Investigate a Dataset
This project was completed as part of the course requirements of Udacity's Data Analyst Nanodegree certification.
The default repo branch contains an updated version of the project developed after the assessment submission. The master branch of the repo contains the original project and code.
Overview
The project used data from Gapminder to examine patterns in female labor force participation and its relationship to a country's economic strength.
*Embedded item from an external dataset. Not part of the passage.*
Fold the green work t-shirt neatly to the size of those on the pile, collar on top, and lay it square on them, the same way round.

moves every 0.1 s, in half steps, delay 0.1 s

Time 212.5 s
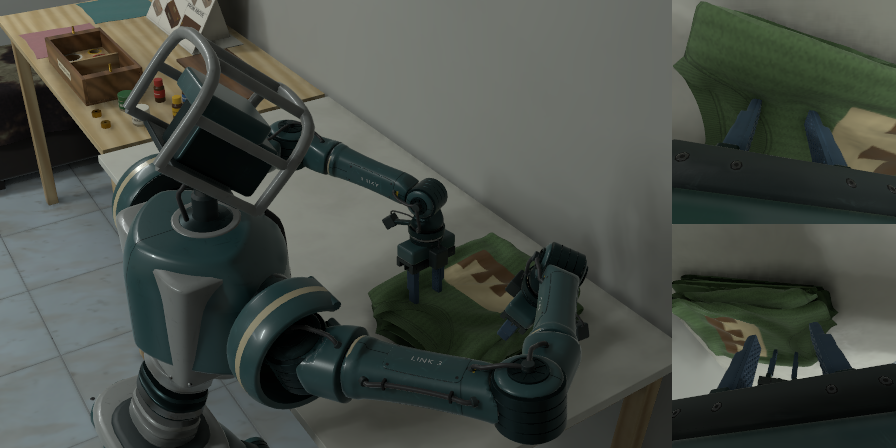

A working paper from the International Labour Organization informed the work.
A summary of the report can be found at my blog.
Key indicators were:
- Income (GDP) per person (fixed 2000 USD)
- Female employees age 15+ (% of population)
- Female agricultural workers (% of all female labor)
- Female industry workers (% of all female labor)
- Female service workers (% of all female labor)
- Mean years in school (women 25 and older)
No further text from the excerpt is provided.